Class FileLinesBigList

  • All Implemented Interfaces:
    it.unimi.dsi.fastutil.BigList<it.unimi.dsi.lang.MutableString>, it.unimi.dsi.fastutil.objects.ObjectBigList<it.unimi.dsi.lang.MutableString>, it.unimi.dsi.fastutil.objects.ObjectCollection<it.unimi.dsi.lang.MutableString>, it.unimi.dsi.fastutil.objects.ObjectIterable<it.unimi.dsi.lang.MutableString>, it.unimi.dsi.fastutil.Size64, it.unimi.dsi.fastutil.Stack<it.unimi.dsi.lang.MutableString>, java.io.Serializable, java.lang.Comparable<it.unimi.dsi.fastutil.BigList<? extends it.unimi.dsi.lang.MutableString>>, java.lang.Iterable<it.unimi.dsi.lang.MutableString>, java.util.Collection<it.unimi.dsi.lang.MutableString>, java.util.RandomAccess

    public class FileLinesBigList
    extends it.unimi.dsi.fastutil.objects.AbstractObjectBigList<it.unimi.dsi.lang.MutableString>
    implements java.util.RandomAccess, java.io.Serializable
    A wrapper exhibiting the lines of a file as a big list.

    An instance of this class allows to access the lines of a file as a BigList.

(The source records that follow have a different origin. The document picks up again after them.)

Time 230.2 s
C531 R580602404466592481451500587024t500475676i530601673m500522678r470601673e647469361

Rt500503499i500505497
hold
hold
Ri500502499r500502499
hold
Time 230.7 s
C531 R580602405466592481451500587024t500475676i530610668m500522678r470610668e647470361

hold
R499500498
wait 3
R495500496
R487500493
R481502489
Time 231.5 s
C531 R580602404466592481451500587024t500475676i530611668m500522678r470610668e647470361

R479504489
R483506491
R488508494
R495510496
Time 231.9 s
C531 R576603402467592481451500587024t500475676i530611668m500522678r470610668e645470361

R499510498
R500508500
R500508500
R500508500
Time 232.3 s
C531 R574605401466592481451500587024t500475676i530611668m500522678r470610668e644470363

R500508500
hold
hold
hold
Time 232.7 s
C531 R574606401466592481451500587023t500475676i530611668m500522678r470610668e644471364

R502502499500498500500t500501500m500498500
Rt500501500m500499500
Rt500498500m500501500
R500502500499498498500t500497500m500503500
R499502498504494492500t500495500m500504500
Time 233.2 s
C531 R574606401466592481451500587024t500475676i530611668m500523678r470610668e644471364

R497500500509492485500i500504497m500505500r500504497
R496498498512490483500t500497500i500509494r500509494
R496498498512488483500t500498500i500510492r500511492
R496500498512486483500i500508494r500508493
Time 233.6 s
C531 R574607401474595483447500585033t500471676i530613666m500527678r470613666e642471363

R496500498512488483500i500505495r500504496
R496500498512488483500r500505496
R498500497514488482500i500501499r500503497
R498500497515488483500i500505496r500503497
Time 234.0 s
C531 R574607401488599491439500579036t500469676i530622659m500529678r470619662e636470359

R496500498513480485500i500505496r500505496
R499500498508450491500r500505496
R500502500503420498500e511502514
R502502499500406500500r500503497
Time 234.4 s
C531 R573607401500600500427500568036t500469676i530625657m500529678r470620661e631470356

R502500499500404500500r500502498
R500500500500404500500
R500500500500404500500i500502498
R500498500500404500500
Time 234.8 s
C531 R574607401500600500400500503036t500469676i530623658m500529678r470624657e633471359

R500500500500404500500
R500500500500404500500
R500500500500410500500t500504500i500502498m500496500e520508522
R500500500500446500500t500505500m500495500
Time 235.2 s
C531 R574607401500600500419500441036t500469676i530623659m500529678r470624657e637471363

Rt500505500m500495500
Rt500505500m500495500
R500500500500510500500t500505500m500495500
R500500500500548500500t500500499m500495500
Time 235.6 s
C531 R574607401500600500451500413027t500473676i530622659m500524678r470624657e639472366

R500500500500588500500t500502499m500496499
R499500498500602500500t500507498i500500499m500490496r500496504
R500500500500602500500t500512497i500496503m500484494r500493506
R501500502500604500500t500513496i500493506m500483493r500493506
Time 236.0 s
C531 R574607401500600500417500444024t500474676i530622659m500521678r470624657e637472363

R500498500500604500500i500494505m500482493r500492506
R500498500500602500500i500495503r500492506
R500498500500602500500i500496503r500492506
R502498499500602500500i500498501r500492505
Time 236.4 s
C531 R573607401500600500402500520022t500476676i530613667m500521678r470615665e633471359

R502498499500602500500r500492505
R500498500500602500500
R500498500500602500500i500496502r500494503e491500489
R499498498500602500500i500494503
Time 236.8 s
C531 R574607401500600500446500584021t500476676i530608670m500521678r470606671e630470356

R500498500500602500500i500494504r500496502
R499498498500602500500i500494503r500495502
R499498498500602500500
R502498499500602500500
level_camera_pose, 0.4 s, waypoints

Contrarily to a big FileLinesMutableStringIterable, direct access is possible and reasonably efficient, in particular when accessing nearby lines, and all returned mutable strings are separate, independent instances.

    Similarly to FileLinesMutableStringIterable, instead, AbstractObjectBigList.iterator() can be called any number of times, as it opens an independent input stream at each call. For the same reason, the returned iterator type (FileLinesBigList.FileLinesIterator) is Closeable, and should be closed after usage.

    Note that toString() will return a single string containing all file lines separated by the string associated to the system property line.separator.

    Warning: this class is not synchronised. Separate iterators use separate input streams, and can be accessed concurrently, but all calls to get(long) refer to the same input stream.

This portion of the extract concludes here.